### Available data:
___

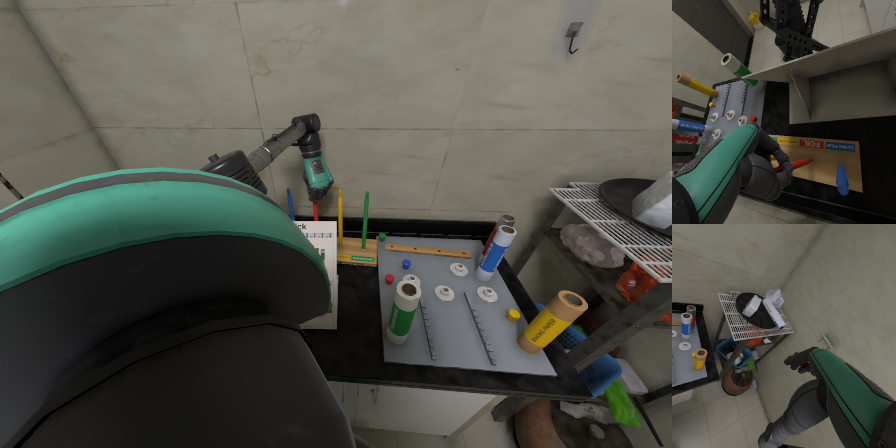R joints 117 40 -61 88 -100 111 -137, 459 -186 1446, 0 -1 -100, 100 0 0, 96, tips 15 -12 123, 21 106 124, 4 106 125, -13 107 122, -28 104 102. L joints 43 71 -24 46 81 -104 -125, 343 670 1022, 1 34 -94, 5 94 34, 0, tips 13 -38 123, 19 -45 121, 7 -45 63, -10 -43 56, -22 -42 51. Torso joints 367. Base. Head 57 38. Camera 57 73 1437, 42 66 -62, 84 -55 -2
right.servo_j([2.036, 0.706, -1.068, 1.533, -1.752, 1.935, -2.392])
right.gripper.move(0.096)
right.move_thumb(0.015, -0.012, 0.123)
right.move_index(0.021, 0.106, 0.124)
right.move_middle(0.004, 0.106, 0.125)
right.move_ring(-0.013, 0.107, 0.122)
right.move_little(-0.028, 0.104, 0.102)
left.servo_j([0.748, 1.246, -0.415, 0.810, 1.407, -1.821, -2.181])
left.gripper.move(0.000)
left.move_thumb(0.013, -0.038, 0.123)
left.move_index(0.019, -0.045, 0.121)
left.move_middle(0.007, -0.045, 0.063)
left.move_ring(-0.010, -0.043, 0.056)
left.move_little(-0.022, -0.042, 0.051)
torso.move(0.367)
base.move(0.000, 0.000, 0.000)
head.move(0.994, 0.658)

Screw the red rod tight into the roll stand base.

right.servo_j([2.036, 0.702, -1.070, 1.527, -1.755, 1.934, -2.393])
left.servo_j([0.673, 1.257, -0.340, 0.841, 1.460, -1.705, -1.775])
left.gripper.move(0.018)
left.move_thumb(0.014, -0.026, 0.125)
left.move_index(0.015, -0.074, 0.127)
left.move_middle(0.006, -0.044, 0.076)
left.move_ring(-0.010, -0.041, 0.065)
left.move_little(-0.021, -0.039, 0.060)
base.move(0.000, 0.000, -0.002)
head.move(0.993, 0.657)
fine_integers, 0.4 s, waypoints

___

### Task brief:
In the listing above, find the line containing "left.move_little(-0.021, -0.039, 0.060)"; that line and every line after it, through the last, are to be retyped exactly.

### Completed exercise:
left.move_little(-0.021, -0.039, 0.060)
base.move(0.000, 0.000, -0.002)
head.move(0.993, 0.657)
fine_integers, 0.4 s, waypoints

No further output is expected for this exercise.